According to the report, companies in the sector, who were mildly optimist positive that output will rise over the next 12 months, were increasingly concerned that inflationary pressures will limit growth.

Egypt’s PMI saw a slight incline in May 2022, recording 47.0 in May, up slightly from 46.9 in April but “still pointing to a deterioration in the health of the sector.”

Non-oil private sector activity and demand in Egypt contracted for the 18th consecutive month in May 2022.The report pointed towards rising price and inflammatory pressures, the Russia/Ukraine conflict, the continued impact of COVID-19, and import restrictions.

"Non-oil business conditions in Egypt remained pinned down by rapid inflationary pressures in May, as survey panelists indicated that rising market prices led to a sharp drop-off in demand and a further increase in business expenses,” explained David Owen, Economist at S&P Global Market Intelligence.

The import ban on certain products caused supply shortages for several firms and a new requirement for letters of credit for importing many goods resulted in increased customs delays, S&P Global said.

"Wait times for inputs meanwhile lengthened for the seventh month running as firms commented on further delays at customs following the requirement of Letters of Credit for imported goods. Moreover, the banning of a number of foreign products in April left several businesses searching for alternatives and having to reduce activity in the short run,” Owen added.

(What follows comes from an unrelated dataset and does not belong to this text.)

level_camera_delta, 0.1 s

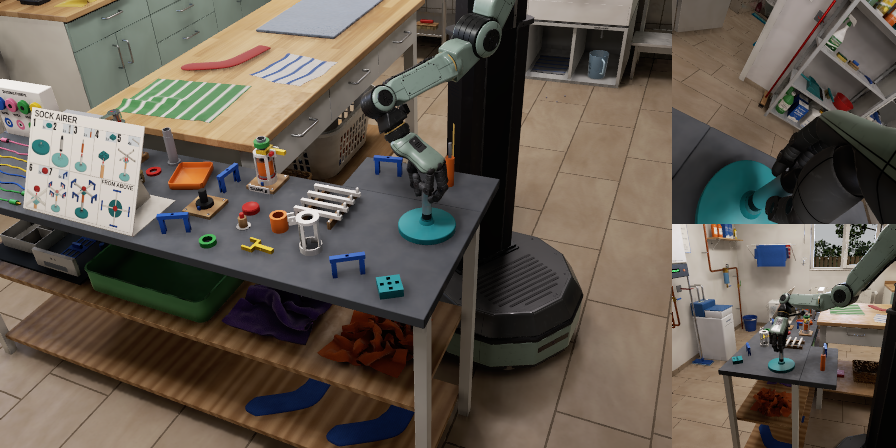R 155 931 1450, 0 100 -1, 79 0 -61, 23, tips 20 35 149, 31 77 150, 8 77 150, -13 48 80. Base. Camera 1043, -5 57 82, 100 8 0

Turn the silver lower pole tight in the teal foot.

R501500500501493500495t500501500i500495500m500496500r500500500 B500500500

On the other hand, the rate of input cost inflation accelerated to the highest level for 6 months in May, with staff costs slightly rising for the first time in 5 months. Non-oil companies raised their charges to a greater extent in May, although the increased charges “was only modest, suggesting that firms were not marking up their prices as frequently as cost rises in order to protect sales volumes.”

The sub-index for future output expectations declined to 55.2, its second lowest reading since the survey first included the category 10 years ago. The index was at 57.7 in April.